Move 4: Standing Hip Flexor Stretch
- Neem een gesplitste houding aan (rechterbeen naar voren, linkerbeen terug).
- Buig je achterste (linker) been iets en laat je gewicht een beetje zakken, terwijl je je bekken naar voren onder je steekt. Dit zou een rek in je linkerheup moeten veroorzaken.
- Als u de rek moet vergroten, beweegt u uw rechterbeen een paar centimeter naar voren en probeert u het opnieuw.
- Herhaal dit aan de andere kant.
Move 5: Standing Calf Stretch
-
Ga in een gespleten houding tegenover een muur staan -
rechtervoet vooruit, linkervoet terug.
-
Buig je voorste (rechter) been, zodat je je gewicht kunt laten vallen, terwijl je je linkerhiel op de vloer houdt.
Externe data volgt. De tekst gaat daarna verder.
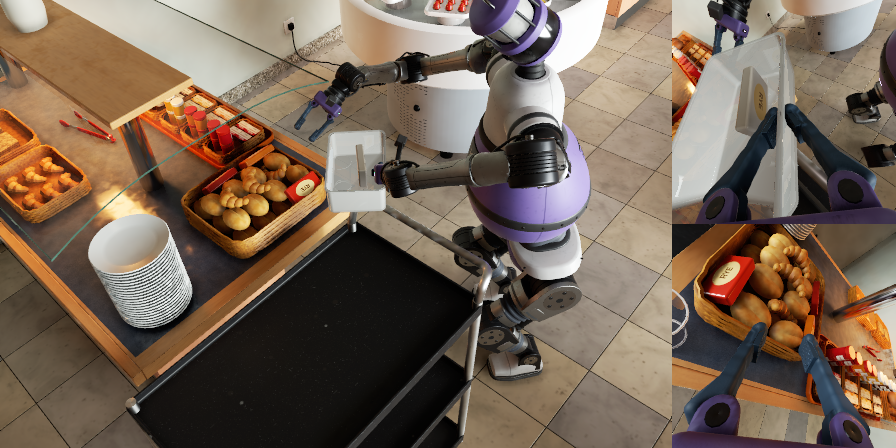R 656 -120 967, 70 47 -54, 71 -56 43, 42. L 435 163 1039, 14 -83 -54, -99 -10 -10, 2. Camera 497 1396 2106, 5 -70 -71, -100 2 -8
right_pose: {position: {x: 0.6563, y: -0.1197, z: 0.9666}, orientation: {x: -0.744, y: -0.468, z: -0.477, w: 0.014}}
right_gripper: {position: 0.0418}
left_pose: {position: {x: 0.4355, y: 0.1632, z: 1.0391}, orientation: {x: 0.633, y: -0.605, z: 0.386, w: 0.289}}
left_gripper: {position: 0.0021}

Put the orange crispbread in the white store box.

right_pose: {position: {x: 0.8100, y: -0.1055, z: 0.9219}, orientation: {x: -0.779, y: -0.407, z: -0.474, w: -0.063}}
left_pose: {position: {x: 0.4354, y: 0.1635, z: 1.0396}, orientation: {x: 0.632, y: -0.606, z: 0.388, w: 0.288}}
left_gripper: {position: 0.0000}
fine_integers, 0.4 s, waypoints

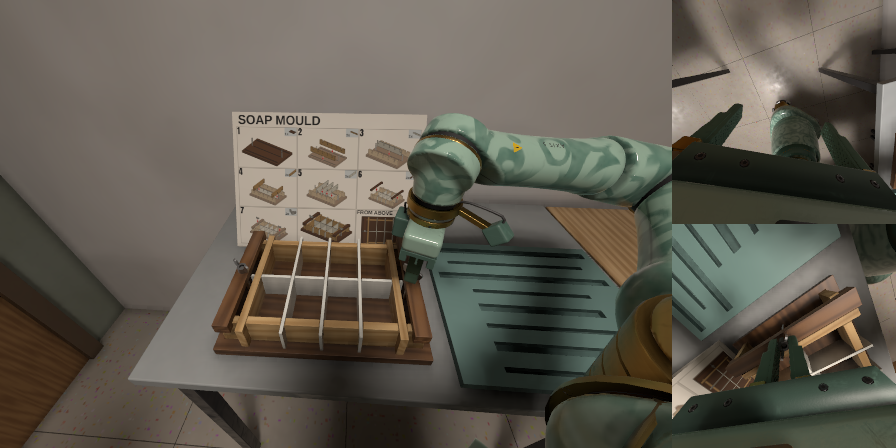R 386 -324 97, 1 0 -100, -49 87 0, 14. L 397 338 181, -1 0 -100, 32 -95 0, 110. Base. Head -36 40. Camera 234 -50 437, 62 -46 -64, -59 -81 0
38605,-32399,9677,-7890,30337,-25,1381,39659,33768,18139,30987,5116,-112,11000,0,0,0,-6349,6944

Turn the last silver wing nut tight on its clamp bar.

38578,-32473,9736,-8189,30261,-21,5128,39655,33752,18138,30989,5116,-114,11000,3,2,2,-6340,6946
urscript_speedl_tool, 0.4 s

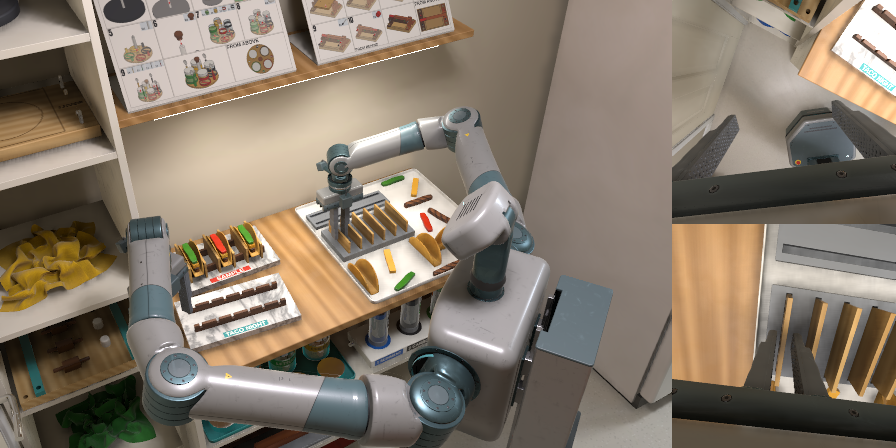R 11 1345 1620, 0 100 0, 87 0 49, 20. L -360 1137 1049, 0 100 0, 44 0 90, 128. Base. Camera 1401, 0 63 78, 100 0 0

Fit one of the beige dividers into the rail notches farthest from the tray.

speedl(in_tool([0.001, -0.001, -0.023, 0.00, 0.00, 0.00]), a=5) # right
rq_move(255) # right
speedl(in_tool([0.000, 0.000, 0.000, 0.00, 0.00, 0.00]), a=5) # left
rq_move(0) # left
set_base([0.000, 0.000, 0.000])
Gebruik je handen aan de muur voor ondersteuning als dat nodig is.
-
Herhaal dit aan de andere kant.
Move 6: Zittend hamstring stretch
- Ga zitten op een vloerbedekking, een yogamat of zelfs het bed.
- Strek je rechterbeen recht voor je uit. Buig je linkerbeen en stop die voet tegen de binnenkant van je rechterbeen.
- Leun naar voren over je rechterbeen totdat je spanning voelt in je hamstrings en houd die rek dan vast. Zorg ervoor dat je recht naar achteren blijft en vanuit de heupen naar voren scharniert; niet naar voren zakken.
- Herhaal dit aan de andere kant.
Move 7: Onderrug Stretch
- Ga op je rug liggen, knieën gebogen en voeten geplant.
- Trek uw rechterknie voorzichtig omhoog naar uw borst en houd deze vast op het punt van spanning.
- Breng uw rechterbeen terug naar de startpositie en breng vervolgens uw linkerknie omhoog naar uw borst.
- Breng beide knieën tegelijk naar je borst en knuffel ze tegen je aan. (Als uw onderrug flexibel is, kunt u hier direct naartoe gaan.)
Move 8: Glute Stretch
Zolang je ligt, helpt deze stretch je om je bilspieren en diepe heuprotators te richten.
- Ga op je rug liggen, knieën gebogen en voeten geplant.
- Kruis je rechtervoet over je linkerknie. Je rechterknie moet naar de zijkant wijzen.
- Trek je linkerbeen voorzichtig naar je borst en breng je rechterbeen mee.
- Houd de rek op het punt van spanning en herhaal dit aan de andere kant.